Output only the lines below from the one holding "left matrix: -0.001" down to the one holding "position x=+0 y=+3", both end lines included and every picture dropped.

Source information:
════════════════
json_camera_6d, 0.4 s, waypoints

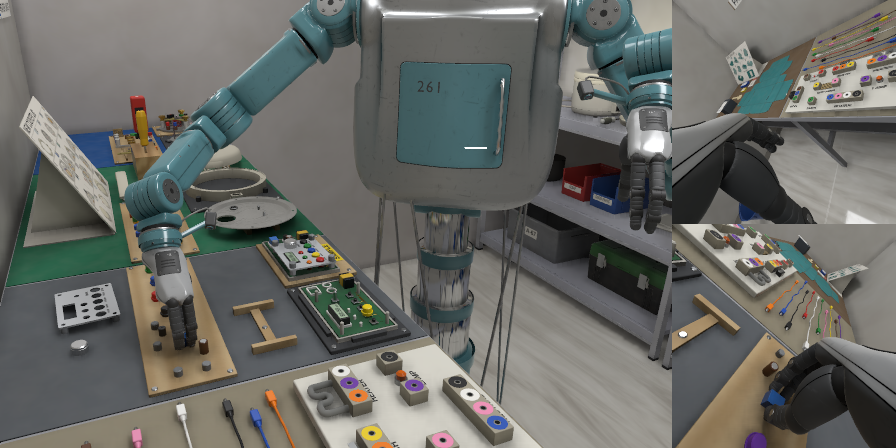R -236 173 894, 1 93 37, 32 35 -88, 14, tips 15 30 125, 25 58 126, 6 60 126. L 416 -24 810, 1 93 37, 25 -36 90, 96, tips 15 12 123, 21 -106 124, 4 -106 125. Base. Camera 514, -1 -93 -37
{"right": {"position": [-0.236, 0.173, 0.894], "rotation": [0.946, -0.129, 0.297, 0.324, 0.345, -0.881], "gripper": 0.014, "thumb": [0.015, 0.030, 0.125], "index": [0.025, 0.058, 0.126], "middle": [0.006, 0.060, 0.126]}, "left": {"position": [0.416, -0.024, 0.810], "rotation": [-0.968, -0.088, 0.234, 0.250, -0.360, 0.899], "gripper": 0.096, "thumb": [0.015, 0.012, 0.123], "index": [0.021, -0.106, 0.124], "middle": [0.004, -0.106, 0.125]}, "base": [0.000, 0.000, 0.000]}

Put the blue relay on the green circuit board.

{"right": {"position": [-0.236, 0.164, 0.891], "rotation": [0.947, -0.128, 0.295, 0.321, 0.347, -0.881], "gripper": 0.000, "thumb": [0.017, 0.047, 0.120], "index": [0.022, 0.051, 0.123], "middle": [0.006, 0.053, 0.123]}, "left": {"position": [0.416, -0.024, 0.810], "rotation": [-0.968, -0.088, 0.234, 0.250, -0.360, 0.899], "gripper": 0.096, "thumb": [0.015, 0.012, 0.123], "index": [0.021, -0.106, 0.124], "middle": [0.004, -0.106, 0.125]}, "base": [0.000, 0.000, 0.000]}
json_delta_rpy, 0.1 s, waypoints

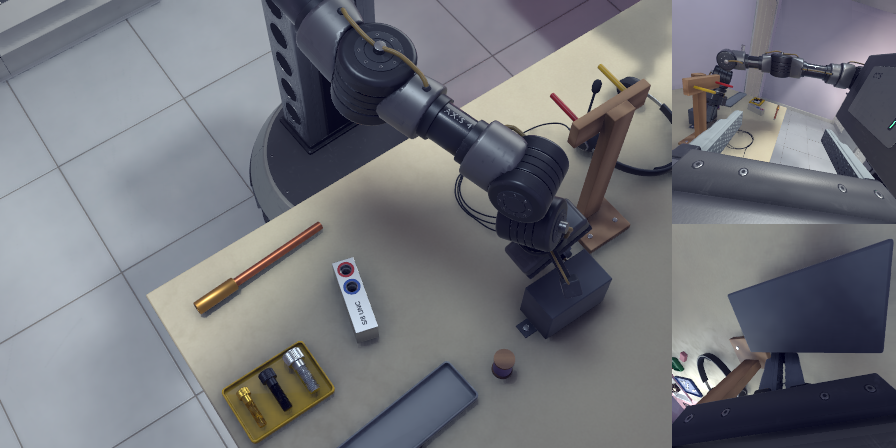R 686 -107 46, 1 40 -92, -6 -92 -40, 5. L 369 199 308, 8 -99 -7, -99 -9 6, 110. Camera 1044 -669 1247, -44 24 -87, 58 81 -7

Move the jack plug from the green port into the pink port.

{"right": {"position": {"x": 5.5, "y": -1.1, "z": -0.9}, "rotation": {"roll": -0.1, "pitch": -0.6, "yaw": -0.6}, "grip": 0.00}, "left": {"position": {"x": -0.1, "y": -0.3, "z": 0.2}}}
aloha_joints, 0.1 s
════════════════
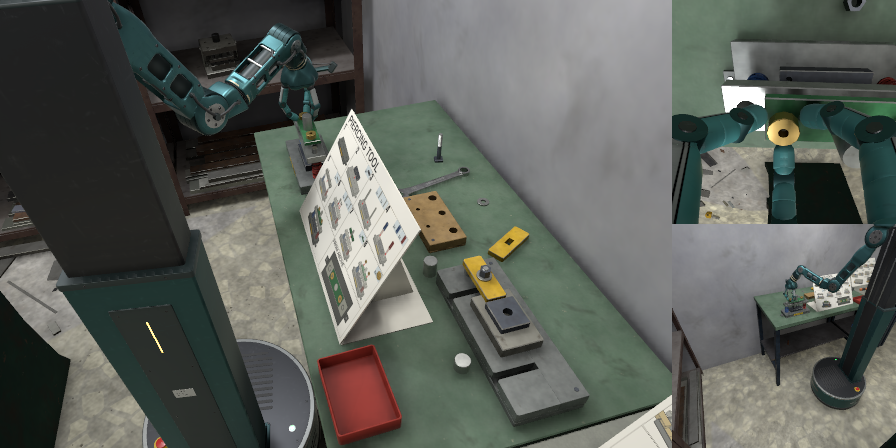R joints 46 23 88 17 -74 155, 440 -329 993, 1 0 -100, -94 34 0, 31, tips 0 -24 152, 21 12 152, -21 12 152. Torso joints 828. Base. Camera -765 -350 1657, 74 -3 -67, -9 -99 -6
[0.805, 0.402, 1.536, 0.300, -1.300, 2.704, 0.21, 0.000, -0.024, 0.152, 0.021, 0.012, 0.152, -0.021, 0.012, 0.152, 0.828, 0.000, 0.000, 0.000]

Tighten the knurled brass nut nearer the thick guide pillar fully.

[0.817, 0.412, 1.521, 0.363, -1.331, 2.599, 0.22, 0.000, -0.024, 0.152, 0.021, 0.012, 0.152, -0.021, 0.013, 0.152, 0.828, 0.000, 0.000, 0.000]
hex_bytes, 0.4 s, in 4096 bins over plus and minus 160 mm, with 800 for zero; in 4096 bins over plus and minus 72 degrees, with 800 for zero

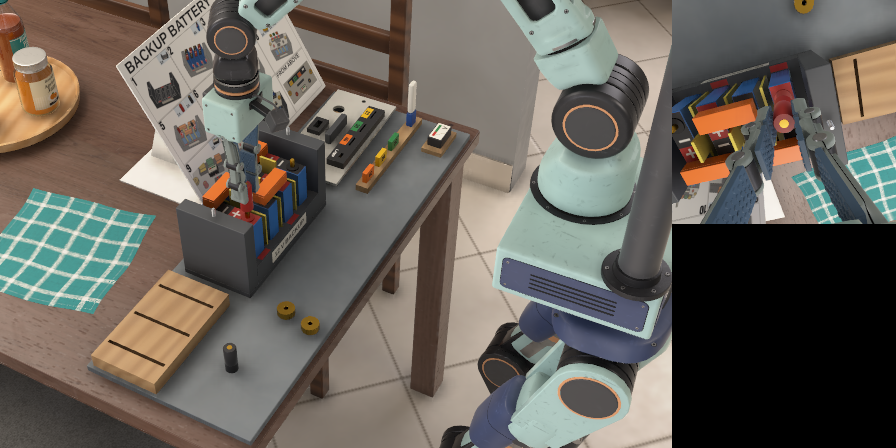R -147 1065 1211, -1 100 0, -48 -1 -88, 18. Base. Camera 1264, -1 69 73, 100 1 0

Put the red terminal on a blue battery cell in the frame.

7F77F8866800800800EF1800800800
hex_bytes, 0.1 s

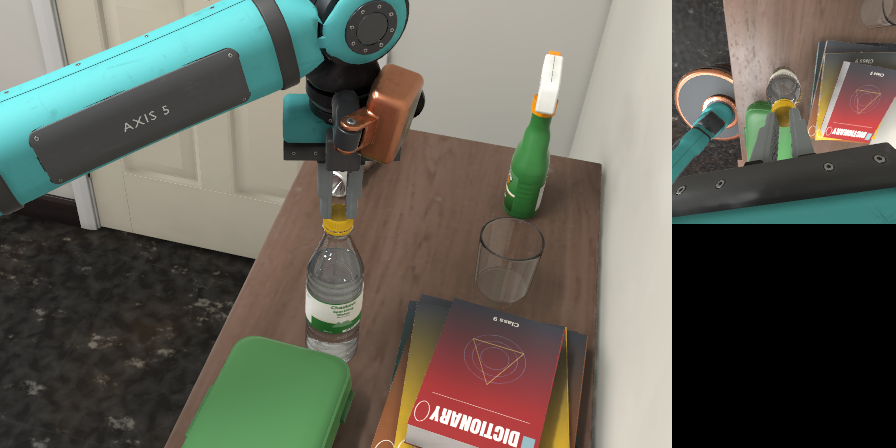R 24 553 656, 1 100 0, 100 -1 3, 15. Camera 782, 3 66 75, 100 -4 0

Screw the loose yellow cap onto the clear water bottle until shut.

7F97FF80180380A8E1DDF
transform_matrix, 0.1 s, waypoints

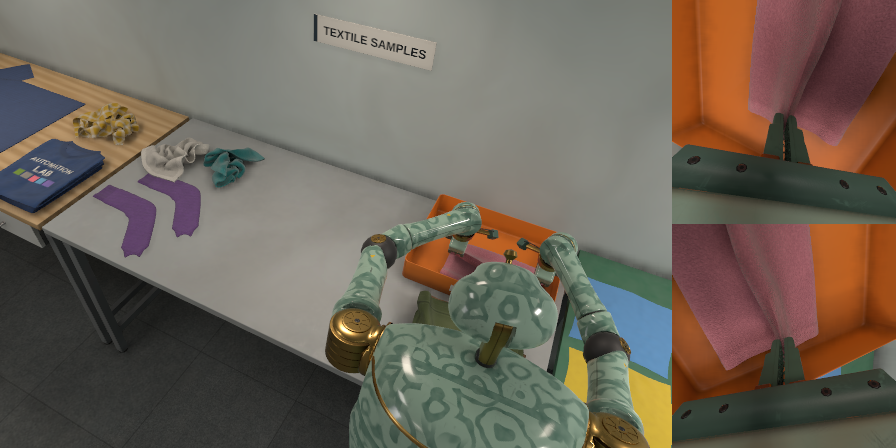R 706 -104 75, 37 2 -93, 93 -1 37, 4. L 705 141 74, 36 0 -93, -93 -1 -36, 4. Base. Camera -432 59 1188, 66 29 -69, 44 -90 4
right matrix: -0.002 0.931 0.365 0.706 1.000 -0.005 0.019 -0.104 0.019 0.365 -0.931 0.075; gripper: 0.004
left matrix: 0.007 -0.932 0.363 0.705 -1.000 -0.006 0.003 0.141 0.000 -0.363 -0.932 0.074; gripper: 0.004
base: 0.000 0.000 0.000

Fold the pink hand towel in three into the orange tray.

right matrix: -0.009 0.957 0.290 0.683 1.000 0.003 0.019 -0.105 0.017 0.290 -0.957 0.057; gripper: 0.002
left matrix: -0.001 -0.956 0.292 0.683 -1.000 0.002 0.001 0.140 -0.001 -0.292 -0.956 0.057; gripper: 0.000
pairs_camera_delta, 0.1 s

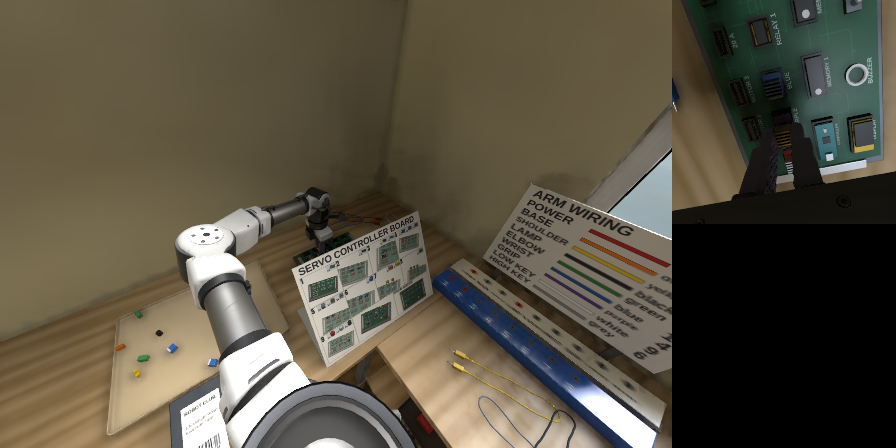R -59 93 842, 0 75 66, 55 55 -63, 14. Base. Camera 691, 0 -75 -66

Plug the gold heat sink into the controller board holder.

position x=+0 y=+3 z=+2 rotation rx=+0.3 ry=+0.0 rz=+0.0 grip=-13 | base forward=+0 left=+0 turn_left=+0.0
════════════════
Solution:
left matrix: -0.001 -0.956 0.292 0.683 -1.000 0.002 0.001 0.140 -0.001 -0.292 -0.956 0.057; gripper: 0.000
pairs_camera_delta, 0.1 s

R -59 93 842, 0 75 66, 55 55 -63, 14. Base. Camera 691, 0 -75 -66

Plug the gold heat sink into the controller board holder.

position x=+0 y=+3 z=+2 rotation rx=+0.3 ry=+0.0 rz=+0.0 grip=-13 | base forward=+0 left=+0 turn_left=+0.0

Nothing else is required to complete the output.